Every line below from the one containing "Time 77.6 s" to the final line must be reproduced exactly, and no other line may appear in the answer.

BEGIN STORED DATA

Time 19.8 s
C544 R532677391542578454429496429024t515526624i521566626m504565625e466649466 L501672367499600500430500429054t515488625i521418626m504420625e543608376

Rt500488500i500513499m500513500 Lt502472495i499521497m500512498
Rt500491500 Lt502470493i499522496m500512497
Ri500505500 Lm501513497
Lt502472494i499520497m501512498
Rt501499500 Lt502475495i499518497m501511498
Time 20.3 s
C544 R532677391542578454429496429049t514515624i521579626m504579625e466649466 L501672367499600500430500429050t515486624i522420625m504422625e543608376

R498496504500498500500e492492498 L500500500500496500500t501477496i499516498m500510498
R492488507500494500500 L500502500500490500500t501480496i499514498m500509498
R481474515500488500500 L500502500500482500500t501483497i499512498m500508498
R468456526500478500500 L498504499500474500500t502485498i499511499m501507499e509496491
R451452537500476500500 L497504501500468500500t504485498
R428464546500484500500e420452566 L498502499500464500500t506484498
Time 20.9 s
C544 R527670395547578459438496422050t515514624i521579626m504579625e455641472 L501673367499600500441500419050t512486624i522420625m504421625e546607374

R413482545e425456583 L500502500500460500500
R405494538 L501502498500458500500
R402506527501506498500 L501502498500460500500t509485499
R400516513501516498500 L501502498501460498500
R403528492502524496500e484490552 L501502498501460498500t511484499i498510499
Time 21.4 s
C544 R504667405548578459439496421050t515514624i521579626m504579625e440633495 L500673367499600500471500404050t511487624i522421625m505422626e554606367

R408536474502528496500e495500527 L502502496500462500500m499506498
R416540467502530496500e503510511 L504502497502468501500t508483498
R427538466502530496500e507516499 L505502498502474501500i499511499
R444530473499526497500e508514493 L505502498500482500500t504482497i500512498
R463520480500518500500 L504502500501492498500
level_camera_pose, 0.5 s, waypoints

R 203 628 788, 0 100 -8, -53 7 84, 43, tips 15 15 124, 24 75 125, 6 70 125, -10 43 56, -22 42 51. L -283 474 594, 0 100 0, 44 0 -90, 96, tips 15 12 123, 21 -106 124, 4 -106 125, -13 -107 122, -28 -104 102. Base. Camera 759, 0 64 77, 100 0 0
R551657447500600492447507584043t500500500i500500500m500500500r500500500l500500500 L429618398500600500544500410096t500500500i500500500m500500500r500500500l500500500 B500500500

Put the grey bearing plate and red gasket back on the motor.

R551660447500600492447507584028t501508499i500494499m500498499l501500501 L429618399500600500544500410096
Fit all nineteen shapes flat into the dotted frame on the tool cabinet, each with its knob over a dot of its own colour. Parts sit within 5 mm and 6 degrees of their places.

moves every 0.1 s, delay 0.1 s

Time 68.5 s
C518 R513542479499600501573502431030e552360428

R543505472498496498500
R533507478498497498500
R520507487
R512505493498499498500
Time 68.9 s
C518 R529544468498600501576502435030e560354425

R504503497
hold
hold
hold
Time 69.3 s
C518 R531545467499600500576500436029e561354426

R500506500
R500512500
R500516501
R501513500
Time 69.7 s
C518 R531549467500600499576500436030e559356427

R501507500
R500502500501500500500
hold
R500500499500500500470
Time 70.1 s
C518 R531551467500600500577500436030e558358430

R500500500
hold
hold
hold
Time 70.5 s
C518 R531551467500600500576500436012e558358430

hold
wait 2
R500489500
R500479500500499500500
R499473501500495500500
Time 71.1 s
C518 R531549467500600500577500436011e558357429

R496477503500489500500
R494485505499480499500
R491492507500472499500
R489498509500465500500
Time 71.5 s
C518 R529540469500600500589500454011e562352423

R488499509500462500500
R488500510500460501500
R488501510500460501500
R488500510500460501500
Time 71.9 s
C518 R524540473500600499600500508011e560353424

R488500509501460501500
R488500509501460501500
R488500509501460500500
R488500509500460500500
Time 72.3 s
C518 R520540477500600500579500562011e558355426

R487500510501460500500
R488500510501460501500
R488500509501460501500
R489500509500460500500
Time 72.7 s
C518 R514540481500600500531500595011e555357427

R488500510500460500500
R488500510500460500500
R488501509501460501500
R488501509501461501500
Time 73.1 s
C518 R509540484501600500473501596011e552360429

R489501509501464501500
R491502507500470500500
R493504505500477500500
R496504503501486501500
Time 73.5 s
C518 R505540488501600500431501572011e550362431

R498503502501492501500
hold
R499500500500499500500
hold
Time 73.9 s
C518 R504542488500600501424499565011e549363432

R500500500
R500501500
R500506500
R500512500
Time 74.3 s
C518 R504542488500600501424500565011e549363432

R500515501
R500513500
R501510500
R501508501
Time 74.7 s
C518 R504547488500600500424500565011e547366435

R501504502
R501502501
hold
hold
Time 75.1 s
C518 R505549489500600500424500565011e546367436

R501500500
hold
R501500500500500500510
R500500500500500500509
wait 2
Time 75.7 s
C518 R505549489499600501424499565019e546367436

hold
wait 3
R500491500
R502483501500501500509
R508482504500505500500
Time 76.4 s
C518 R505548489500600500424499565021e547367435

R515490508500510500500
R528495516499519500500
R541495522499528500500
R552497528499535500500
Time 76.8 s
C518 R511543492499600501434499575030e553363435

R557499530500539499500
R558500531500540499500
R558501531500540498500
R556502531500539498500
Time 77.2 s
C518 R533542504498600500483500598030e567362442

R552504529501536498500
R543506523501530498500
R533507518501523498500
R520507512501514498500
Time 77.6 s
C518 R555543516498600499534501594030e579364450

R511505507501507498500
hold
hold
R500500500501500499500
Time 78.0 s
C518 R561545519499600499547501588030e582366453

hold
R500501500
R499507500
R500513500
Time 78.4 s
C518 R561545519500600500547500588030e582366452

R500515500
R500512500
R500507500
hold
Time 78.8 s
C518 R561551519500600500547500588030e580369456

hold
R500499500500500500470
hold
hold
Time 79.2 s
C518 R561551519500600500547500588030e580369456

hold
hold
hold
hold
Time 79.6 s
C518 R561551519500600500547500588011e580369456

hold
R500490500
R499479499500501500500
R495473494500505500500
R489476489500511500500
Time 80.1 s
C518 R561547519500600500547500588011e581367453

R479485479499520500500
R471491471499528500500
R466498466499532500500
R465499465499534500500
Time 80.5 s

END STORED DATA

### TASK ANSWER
Time 77.6 s
C518 R555543516498600499534501594030e579364450

R511505507501507498500
hold
hold
R500500500501500499500
Time 78.0 s
C518 R561545519499600499547501588030e582366453

hold
R500501500
R499507500
R500513500
Time 78.4 s
C518 R561545519500600500547500588030e582366452

R500515500
R500512500
R500507500
hold
Time 78.8 s
C518 R561551519500600500547500588030e580369456

hold
R500499500500500500470
hold
hold
Time 79.2 s
C518 R561551519500600500547500588030e580369456

hold
hold
hold
hold
Time 79.6 s
C518 R561551519500600500547500588011e580369456

hold
R500490500
R499479499500501500500
R495473494500505500500
R489476489500511500500
Time 80.1 s
C518 R561547519500600500547500588011e581367453

R479485479499520500500
R471491471499528500500
R466498466499532500500
R465499465499534500500
Time 80.5 s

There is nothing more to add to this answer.